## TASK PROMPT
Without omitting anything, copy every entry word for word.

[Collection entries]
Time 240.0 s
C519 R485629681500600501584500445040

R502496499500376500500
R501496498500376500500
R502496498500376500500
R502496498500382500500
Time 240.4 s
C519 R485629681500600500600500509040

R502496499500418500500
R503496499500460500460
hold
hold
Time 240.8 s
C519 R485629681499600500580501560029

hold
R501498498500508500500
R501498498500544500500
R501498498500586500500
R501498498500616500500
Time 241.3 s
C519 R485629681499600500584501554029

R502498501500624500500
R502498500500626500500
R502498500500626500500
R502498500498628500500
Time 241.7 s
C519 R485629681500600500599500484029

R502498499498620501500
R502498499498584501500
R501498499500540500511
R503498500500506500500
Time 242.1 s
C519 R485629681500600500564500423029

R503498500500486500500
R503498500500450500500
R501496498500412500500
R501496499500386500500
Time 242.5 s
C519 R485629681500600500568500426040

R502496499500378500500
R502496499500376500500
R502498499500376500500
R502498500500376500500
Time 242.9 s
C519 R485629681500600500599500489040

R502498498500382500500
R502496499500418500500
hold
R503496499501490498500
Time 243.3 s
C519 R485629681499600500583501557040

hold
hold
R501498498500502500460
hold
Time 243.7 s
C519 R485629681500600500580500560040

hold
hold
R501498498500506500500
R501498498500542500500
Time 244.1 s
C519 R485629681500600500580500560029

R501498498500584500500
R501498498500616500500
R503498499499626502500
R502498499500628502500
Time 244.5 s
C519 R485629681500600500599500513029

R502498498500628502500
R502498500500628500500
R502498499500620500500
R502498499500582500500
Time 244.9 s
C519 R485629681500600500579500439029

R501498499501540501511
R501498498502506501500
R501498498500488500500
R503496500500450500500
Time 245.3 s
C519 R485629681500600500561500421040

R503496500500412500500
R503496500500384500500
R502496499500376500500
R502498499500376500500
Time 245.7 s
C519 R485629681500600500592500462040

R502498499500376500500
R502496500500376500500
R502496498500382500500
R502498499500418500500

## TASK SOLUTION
Time 240.0 s
C519 R485629681500600501584500445040

R502496499500376500500
R501496498500376500500
R502496498500376500500
R502496498500382500500
Time 240.4 s
C519 R485629681500600500600500509040

R502496499500418500500
R503496499500460500460
hold
hold
Time 240.8 s
C519 R485629681499600500580501560029

hold
R501498498500508500500
R501498498500544500500
R501498498500586500500
R501498498500616500500
Time 241.3 s
C519 R485629681499600500584501554029

R502498501500624500500
R502498500500626500500
R502498500500626500500
R502498500498628500500
Time 241.7 s
C519 R485629681500600500599500484029

R502498499498620501500
R502498499498584501500
R501498499500540500511
R503498500500506500500
Time 242.1 s
C519 R485629681500600500564500423029

R503498500500486500500
R503498500500450500500
R501496498500412500500
R501496499500386500500
Time 242.5 s
C519 R485629681500600500568500426040

R502496499500378500500
R502496499500376500500
R502498499500376500500
R502498500500376500500
Time 242.9 s
C519 R485629681500600500599500489040

R502498498500382500500
R502496499500418500500
hold
R503496499501490498500
Time 243.3 s
C519 R485629681499600500583501557040

hold
hold
R501498498500502500460
hold
Time 243.7 s
C519 R485629681500600500580500560040

hold
hold
R501498498500506500500
R501498498500542500500
Time 244.1 s
C519 R485629681500600500580500560029

R501498498500584500500
R501498498500616500500
R503498499499626502500
R502498499500628502500
Time 244.5 s
C519 R485629681500600500599500513029

R502498498500628502500
R502498500500628500500
R502498499500620500500
R502498499500582500500
Time 244.9 s
C519 R485629681500600500579500439029

R501498499501540501511
R501498498502506501500
R501498498500488500500
R503496500500450500500
Time 245.3 s
C519 R485629681500600500561500421040

R503496500500412500500
R503496500500384500500
R502496499500376500500
R502498499500376500500
Time 245.7 s
C519 R485629681500600500592500462040

R502498499500376500500
R502496500500376500500
R502496498500382500500
R502498499500418500500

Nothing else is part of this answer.